El asunto es que luego de que te engañan sientes un dolor y una confusión muy fuertes, y piensas que esas sensaciones jamás terminarán y que no podrás confiar de nuevo.
Pero nada más alejado de la realidad. A pesar de todo el daño, recuerda que no estás sola y que no eres la única pasando por esta clase de situación.
Sea cual sea el motivo del engaño, hay 3 lecciones valiosas que se desprenden del mismo, y que irás entendiendo bien conforme pasa el tiempo:
#1 Él puede estar sufriendo más que tú
Aunque no lo creas es así.

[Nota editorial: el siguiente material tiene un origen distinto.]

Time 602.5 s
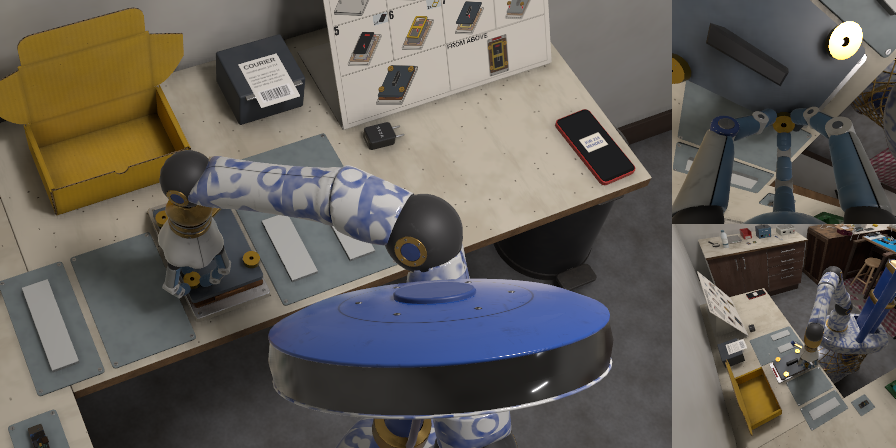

Mientras un infiel va de aventura en aventura no hay problema, pero cuando es descubierto y pierde algo que supuestamente es valioso para él, resulta un golpe duro para su ego. Y es que por lo general alguien es infiel porque cede ante su deseo, y puede arriesgar una relación donde tiene ambas cosas sin pensar en las consecuencias por su falta de control.
Tendrá que lidiar con haber perdido tu confianza, con haber perdido el amor, y estas no son cosas fáciles de superar.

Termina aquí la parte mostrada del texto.